前日と同じくつづら折れを詰める。昨日の雨でさらに雪が融け標高1200mまで上がることが出来た。もう数台の車が止まっていた。下では薄日が射していたがここまで来る頃にはまた霧雨が降り出した。しかし気温は高く気にならない。また午後には回復の予報なので出発することにした。まだ上に続くつづら折れの車道を串刺しするように雪渓を登っていく。時たま雨が強くなったり薄日がこぼれたりの定まらない天気だ。滝ノ小屋への登山口あたりで道路も完全に消えた。ここを左に行けば滝ノ小屋だ。しかしそれが確認できたのは実は下山時で、このときはガスの中でただひたすら上を目指して登っていた。小屋もまだ営業前で管理人は上がってきてはいないはずだ。

鳥海山湯ノ台スキー:イメージ5

時たま見せる晴れ間に確認すると鹿俣川右岸に沿って登っている。山頂(外輪山最高の七高山。内輪にある新山が鳥海山の最高地点)へはこの源頭部で東にトラバースしなければならない。このまま行くと伏拝岳に行ってしまう。しかし登路の雪渓は両端が濃いブッシュに遮れて容易に抜けられない。下山してくるスキーヤーに出会った。話を聞くとこの上部は1800m地点で雪が途切れという。山頂を目指すのなら早めにここを出て隣の雪渓へ移れというがそれをするにはもう遅いほど登って来てしまった。

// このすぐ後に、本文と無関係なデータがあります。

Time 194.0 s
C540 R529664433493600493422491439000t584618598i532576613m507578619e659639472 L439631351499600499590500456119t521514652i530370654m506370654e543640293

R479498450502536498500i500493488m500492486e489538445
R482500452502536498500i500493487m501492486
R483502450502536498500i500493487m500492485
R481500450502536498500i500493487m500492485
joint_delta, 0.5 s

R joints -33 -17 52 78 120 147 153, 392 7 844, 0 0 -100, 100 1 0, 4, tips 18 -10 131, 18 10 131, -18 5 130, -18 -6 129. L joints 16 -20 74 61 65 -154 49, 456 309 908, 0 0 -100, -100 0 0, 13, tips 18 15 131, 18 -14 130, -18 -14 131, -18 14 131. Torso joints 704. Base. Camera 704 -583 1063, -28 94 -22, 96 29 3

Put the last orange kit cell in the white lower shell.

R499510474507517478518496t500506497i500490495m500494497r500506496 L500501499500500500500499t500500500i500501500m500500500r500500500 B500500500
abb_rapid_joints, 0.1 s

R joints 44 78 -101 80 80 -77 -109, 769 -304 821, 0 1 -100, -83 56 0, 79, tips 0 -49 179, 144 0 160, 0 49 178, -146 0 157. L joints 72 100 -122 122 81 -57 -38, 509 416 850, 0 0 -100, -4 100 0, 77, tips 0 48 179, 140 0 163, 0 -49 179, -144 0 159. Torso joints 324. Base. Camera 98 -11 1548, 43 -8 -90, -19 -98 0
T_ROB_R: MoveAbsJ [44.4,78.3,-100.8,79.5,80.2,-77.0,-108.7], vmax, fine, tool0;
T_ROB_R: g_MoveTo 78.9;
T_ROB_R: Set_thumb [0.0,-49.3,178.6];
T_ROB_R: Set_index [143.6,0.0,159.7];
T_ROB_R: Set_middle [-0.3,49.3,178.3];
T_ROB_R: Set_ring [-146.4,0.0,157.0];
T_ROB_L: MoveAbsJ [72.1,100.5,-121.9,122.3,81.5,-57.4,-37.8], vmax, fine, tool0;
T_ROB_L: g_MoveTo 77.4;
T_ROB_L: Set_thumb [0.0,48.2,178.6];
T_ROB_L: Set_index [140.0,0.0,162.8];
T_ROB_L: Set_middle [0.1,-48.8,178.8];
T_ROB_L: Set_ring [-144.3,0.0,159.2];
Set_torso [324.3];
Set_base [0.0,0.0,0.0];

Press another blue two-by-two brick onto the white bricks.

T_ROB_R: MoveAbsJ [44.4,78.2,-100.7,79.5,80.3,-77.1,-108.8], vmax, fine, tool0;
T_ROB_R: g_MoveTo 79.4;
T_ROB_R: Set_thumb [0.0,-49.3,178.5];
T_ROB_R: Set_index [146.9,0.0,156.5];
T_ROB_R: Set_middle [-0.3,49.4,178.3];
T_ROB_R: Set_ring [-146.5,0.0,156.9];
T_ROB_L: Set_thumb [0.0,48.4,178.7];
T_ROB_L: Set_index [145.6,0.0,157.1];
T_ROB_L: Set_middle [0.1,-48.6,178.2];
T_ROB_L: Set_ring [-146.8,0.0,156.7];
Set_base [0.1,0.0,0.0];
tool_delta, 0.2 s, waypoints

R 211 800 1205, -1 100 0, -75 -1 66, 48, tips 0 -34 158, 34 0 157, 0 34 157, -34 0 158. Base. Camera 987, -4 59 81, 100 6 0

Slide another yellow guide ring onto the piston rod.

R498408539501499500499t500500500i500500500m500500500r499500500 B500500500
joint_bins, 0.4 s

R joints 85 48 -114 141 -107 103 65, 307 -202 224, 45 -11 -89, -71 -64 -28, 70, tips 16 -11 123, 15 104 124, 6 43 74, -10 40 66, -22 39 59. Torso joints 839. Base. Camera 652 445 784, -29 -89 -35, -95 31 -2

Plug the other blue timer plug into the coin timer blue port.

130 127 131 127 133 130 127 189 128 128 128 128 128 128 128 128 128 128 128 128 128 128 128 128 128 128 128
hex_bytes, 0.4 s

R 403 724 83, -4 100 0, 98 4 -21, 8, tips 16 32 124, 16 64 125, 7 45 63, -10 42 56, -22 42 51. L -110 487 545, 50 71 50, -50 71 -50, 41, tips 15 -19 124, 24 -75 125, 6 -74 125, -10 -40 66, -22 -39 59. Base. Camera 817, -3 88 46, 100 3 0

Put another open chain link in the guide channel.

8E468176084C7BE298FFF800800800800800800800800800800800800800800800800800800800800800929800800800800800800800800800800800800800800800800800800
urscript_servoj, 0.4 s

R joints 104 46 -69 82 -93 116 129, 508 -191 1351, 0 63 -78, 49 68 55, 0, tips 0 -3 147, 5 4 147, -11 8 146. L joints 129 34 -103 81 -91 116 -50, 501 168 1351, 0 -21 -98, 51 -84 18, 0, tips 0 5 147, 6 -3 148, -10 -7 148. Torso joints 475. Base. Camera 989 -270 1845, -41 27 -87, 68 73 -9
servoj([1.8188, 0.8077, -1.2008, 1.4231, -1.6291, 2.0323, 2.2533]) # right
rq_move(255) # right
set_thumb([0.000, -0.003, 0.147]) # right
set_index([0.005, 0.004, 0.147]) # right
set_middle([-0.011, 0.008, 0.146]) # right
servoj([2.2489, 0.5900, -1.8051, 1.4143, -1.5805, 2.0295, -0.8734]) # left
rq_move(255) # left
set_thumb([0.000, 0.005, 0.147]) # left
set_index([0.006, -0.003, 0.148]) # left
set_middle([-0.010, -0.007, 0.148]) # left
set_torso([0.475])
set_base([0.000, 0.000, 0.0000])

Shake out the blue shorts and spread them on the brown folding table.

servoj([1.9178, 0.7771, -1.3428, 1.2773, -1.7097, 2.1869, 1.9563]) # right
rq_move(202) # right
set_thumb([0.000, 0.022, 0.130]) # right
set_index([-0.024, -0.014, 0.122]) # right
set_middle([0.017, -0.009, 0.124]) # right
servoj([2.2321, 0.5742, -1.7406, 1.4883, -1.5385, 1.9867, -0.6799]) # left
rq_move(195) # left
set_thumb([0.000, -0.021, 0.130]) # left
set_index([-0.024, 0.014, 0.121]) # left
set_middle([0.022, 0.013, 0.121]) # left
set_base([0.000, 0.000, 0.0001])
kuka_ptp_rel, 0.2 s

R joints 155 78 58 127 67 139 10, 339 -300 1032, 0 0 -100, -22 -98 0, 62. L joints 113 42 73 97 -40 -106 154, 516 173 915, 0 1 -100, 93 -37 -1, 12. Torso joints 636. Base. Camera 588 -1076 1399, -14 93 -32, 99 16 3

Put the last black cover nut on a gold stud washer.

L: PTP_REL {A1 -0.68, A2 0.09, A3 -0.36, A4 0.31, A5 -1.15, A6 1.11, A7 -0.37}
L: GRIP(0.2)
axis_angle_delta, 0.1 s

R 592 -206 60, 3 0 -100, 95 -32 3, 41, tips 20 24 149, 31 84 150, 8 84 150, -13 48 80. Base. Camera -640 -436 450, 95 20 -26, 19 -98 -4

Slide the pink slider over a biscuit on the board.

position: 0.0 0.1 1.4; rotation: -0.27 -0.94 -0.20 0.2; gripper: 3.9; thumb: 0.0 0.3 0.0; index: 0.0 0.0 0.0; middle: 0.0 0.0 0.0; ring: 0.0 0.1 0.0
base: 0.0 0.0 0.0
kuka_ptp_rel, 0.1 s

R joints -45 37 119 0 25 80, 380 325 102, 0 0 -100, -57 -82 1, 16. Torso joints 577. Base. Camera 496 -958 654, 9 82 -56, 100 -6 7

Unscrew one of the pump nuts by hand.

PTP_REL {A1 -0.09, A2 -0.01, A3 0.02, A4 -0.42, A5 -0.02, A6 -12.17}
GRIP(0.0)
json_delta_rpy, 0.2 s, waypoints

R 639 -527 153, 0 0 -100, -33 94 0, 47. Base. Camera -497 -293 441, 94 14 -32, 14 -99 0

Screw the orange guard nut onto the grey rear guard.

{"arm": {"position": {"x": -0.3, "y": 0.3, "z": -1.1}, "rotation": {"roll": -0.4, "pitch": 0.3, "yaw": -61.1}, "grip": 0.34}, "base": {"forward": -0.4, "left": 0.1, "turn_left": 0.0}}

1800mまで後ほんの数10mだ。しかしここまで数100mの一枚バーンが続いていた。天気の回復はあまり期待できそうにない様子だし、ここを滑ればスキー納めとしては充分満足できるので、そのまま行けるところまで登り上がった。

鳥海山湯ノ台スキー:イメージ6

すぐにその地点に着きここまでとする。ビールで乾杯するが、風にかいた汗が冷やされて寒い。雨のような霧のような水分を含んで吹き付けてくるのでそうそうに下山する。いよいよシーズン最後の滑降、今年のスキー行のひとつひとつを思い出しながら滑った。行き損なった山の後悔が多いのも毎年のことだ。それでもスキーは良く滑り一気に滑り降り、車に着くとまた雨が降ってきた。終始山頂は深い雲の中にあった。

-DATA-

場所:
山形県飽海郡八幡町
交通:
国民宿舎鳥海山荘までは八幡町からバス有り、しかしさらに行くにはタクシーのみ。マイカーが圧倒的に便利。
駐車場:
路肩。
トイレ:
家族旅行村の手前に公衆トイレあり。
温泉:
国民宿舎鳥海山荘300円
宿泊:
鳥海山家族旅行村 ツリーハウス(バンガロー)8畳・3000円 そのほかトイレ、風呂、キッチン付きのコテージ12000円から
買物:
八幡町コープやわた 珍しい食材や格安お総菜が豊富 おすすめ「野菜メンチカツ100円」「ネギトロ巻き98円」
山菜:
タラノ芽、フキ、フキノトウ、ミズ、タケノコ、ミツバ、ウドなど。そのほかアイゴ(ミヤマイラクサ)、シドケ(ヤブレガサ)などが地元では珍重されている。
その他:
この時期の鳥海山スキーとしては秋田県側祓川登山口が一般的で雪も多い。そのほか今回の湯ノ台口、鉾立口、大清水口とあるが状況は現地に確認すること。